И Гена дал. И навалял историю. Писатель на удивление внимательно слушал, не встревая, и даже делал пометки на бумаге серебристой ручкой «Кросс», отрываясь от своего бесконечно продлеваемого «Голуаза» и бесконечно подливаемого кофе. Только иногда восхищенно причмокивал, восклицая: «Вот это да! Вот это здорово!»
Когда Гена дошел до эпизода с сокровищами, писатель резко вскочил и зашагал по кухне.
— Где шар? — встревожено спросил он.
— Какой шар?
— Белый матовый шар, — пояснил писатель, судорожно прикуривая сигарету. — Шар, который лежал сверху в ящике с жемчугом. Ты должен был его оставить себе. Где он? Ты, вероятно, взял его в руки, а потом? Что потом? Только не говори, что положил обратно. Не дай Бог…
— А что, ценная штука? — спросил Гена с показным равнодушием, удивленный реакцией спокойного обычно писателя, и желая его поддразнить.
— Это мой шар! — закричал писатель. — Мой, понятно?! Я, наверное, его у тебя тогда на пьянке оставил. И никак не мог вспомнить — где. Я поверить не мог, что я его навсегда потерял! Все чувствовал, что он где-то рядом. Где он? Попытайся вспомнить, ну пожалуйста.

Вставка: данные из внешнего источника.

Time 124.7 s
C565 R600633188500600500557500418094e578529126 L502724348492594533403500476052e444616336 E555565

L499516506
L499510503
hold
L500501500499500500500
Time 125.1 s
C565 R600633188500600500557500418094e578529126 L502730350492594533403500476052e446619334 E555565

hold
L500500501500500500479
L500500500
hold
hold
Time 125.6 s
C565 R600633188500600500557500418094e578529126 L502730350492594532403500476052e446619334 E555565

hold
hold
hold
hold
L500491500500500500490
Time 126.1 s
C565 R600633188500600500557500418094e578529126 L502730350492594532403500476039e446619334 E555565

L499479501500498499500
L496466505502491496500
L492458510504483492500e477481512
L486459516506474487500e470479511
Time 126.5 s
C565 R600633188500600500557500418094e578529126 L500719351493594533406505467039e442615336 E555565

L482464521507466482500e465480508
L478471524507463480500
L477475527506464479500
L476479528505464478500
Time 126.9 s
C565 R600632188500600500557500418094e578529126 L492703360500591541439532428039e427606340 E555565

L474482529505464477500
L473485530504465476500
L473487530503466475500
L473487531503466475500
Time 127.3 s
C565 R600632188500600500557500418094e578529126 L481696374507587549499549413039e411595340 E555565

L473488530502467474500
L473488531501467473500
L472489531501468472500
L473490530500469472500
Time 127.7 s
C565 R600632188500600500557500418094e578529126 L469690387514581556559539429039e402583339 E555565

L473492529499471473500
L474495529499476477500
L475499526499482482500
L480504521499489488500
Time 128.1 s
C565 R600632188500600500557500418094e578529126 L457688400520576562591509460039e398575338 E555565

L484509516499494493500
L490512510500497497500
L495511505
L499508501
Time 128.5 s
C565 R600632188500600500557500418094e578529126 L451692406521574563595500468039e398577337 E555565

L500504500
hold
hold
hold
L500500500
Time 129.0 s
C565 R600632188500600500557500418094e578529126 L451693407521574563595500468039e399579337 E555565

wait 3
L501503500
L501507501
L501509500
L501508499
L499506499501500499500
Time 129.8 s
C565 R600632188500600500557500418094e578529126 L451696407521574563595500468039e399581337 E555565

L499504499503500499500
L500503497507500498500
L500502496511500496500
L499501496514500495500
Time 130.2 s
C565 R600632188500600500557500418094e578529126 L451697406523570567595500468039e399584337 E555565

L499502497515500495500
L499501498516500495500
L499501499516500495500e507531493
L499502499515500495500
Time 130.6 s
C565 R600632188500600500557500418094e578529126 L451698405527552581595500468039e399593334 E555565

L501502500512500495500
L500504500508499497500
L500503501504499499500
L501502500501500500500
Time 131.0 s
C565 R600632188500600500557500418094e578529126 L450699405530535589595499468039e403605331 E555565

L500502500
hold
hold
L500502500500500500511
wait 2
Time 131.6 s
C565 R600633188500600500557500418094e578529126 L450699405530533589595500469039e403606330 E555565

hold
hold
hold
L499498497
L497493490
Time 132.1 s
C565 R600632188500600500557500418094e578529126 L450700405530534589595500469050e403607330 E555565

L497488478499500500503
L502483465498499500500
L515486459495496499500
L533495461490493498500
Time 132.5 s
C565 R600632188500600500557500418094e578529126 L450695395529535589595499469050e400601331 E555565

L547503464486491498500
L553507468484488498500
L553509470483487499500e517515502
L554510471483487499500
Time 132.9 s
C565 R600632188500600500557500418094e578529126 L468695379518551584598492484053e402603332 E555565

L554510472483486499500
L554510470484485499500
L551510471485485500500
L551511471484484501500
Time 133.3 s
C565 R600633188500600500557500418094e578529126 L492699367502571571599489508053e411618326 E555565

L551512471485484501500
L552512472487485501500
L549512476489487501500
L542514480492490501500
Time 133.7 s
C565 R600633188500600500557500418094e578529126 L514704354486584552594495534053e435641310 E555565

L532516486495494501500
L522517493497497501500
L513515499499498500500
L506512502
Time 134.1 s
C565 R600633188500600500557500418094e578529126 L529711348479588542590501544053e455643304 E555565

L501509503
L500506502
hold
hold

Гене стало писателя жалко, до того жалко желал писатель обратно мифическую драгоценность. Чуть не плакал даже.
— Да пожалуйста, только не плачь, — Гена достал из рюкзака булыжник шара, оставшийся от Хоттабыча.
Писатель взял его в руки, и глаза его наполнились радостью и светом отражений камня. А сам жемчужно-матовый булыжник вдруг сделался мягким, будто живым, от взаимного трогательного чувства, увлажнившего глаза собеседников и изменившего им видения предметов.
— В чем прикол-то? — спросил Гена, смаргивая непонятную ему слезу умиления от встречи писателя с шаром.
— Сейчас объясню, — сказал писатель, — вот смотри, прямо в него. Видишь?
— Чего?
— Ничего не видишь?
— А что видеть?
— Внутрь смотри, вглубь. Видишь?
— В какую глубь? Он же не прозрачный!
— Да это туман просто. Смотри. Правда не видишь?
— Да чего видеть-то?! — расстроился Гена.
— Ладно, — сказал писатель, — попробую объяснить.
Он положил шар на тарелку с широкой голубой полосой, которая осталась, наверное, от позавчерашнего ужина, и начал объяснять — как всегда непонятно.
— Смотри, ты же знаешь, — начал он с фразы, которой начинал любой рассказ о чем-нибудь, чего Гена, как правило, не знал. — Любой язык можно записать как формулу, как уравнение. Скажем, существительное в русском языке изменяется по родам, числам, падежам. Эти возможности изменения можно заматематить в переменные с ограниченным числом значений. Плюс словообразование. Переменные суффиксов, приставок, корней, окончаний. Они составляют уравнение существительного. Так же — глагол, прилагательное и так далее. Сами по себе уравнения частей речи, то есть слов, являются переменными для уравнения предложения. Это суперуравнение и будет формулой языка. Если составить формулы всех языков, то из них математически можно вывести формулу праязыка, или постязыка, что одно и то же.